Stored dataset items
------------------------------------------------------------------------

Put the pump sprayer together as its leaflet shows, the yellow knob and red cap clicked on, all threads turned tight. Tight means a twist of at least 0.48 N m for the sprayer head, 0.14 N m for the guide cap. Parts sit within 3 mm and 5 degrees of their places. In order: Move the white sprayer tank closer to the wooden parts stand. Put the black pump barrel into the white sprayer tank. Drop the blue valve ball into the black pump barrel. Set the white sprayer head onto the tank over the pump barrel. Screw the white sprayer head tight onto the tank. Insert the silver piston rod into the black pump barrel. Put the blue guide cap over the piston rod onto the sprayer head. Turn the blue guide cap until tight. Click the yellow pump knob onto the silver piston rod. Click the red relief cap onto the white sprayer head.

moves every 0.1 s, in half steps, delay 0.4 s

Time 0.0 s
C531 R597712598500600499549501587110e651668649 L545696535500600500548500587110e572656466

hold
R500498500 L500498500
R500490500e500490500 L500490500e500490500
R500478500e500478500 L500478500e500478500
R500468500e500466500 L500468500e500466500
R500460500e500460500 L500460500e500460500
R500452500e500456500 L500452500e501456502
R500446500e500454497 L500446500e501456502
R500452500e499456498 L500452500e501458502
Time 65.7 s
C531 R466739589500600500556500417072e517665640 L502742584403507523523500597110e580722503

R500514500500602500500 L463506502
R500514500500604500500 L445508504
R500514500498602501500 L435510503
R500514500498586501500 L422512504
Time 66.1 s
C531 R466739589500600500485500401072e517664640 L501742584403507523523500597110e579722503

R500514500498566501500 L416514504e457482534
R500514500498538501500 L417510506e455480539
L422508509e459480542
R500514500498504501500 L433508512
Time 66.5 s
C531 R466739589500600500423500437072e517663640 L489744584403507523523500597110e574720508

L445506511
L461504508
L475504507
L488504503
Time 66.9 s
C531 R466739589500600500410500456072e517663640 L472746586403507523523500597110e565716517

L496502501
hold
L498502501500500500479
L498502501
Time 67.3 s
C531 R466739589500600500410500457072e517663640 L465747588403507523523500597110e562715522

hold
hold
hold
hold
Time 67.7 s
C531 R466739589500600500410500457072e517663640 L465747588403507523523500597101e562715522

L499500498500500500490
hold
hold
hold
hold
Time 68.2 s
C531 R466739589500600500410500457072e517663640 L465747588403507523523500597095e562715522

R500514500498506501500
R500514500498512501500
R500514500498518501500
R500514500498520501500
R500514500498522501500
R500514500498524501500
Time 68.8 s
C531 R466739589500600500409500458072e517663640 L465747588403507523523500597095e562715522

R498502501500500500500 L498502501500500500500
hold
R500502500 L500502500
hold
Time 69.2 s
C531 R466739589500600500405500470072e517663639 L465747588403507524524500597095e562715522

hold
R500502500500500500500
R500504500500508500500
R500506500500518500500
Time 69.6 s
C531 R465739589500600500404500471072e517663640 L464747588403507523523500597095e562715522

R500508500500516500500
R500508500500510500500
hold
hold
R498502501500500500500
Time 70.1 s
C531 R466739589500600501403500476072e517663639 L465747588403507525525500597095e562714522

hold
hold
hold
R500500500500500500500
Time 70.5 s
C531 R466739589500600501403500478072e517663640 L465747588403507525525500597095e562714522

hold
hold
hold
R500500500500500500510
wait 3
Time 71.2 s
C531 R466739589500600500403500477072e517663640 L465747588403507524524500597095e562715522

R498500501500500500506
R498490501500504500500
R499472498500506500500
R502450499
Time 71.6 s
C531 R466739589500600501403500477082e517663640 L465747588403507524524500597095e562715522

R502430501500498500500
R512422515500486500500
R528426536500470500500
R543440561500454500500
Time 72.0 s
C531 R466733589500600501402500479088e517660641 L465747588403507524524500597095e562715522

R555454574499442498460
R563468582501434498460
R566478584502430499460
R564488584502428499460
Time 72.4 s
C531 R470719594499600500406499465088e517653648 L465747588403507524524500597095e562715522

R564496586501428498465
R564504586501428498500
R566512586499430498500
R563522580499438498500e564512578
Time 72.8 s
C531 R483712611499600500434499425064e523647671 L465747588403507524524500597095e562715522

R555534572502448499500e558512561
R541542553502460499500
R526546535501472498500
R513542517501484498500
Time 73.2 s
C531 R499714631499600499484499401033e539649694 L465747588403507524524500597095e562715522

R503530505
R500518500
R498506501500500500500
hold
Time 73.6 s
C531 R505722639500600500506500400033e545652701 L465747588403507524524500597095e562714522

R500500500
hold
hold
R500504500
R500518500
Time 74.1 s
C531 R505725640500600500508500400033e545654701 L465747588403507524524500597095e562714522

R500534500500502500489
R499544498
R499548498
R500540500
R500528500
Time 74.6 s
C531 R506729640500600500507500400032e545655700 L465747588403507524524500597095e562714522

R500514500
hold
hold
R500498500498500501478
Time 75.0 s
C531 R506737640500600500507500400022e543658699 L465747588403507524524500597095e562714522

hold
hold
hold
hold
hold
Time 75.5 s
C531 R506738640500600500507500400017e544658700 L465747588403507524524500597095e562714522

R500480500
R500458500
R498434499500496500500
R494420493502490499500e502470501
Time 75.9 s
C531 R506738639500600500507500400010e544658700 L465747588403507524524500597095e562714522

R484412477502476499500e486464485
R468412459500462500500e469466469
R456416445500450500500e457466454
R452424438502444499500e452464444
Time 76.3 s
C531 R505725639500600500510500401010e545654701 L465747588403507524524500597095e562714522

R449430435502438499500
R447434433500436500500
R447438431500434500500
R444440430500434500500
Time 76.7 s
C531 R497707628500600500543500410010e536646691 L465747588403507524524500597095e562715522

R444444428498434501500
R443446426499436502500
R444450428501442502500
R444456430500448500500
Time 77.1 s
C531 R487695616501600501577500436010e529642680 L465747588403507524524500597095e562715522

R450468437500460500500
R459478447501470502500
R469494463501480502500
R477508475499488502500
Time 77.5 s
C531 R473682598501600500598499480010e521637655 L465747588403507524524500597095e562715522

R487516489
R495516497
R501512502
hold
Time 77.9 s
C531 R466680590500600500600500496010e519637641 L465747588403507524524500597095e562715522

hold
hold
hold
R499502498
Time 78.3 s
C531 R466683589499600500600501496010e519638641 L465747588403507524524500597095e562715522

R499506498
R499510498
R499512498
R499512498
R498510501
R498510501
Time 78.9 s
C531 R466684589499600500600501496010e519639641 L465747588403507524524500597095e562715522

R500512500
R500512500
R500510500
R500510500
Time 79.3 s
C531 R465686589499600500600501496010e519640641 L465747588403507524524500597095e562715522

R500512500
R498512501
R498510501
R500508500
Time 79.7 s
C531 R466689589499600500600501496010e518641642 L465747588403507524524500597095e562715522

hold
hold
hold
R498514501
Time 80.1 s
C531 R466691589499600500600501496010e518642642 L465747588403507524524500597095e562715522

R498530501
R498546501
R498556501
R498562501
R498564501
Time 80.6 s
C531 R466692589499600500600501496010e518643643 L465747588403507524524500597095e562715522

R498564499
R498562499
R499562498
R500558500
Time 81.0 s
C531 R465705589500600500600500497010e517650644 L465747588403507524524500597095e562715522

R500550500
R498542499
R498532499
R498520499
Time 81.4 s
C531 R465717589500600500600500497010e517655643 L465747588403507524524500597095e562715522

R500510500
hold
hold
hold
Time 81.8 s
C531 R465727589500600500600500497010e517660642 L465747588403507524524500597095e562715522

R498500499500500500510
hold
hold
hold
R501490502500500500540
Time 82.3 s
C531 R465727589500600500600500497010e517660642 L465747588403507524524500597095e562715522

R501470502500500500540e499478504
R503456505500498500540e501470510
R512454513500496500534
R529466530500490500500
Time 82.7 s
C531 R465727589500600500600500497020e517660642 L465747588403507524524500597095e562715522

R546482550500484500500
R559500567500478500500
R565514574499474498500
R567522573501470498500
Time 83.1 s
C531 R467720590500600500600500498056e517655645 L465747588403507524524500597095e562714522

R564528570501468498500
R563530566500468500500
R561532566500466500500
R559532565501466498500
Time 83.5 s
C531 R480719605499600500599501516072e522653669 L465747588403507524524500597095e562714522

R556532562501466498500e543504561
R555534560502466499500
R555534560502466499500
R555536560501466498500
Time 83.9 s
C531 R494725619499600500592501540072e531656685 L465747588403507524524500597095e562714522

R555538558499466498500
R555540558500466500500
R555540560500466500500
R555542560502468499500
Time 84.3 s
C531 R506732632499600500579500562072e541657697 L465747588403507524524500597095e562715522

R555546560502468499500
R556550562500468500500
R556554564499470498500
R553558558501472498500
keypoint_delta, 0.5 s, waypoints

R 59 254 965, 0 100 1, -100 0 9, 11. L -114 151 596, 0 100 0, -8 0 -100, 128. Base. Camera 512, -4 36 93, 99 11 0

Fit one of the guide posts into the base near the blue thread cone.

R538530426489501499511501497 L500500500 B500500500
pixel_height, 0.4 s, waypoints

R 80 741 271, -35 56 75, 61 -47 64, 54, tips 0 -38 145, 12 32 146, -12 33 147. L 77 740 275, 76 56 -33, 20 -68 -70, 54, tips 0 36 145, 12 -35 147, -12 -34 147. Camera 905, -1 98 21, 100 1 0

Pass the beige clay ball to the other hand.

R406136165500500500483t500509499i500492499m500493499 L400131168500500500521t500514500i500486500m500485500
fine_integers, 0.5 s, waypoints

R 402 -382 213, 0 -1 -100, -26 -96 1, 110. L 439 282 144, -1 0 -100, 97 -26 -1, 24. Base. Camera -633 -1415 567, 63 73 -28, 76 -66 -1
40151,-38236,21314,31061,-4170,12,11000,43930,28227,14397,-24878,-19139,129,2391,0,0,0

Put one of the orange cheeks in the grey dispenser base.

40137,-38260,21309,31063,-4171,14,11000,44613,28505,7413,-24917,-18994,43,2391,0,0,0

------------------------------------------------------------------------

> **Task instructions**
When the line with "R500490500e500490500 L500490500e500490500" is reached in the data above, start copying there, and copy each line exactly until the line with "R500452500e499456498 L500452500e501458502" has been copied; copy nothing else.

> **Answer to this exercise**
R500490500e500490500 L500490500e500490500
R500478500e500478500 L500478500e500478500
R500468500e500466500 L500468500e500466500
R500460500e500460500 L500460500e500460500
R500452500e500456500 L500452500e501456502
R500446500e500454497 L500446500e501456502
R500452500e499456498 L500452500e501458502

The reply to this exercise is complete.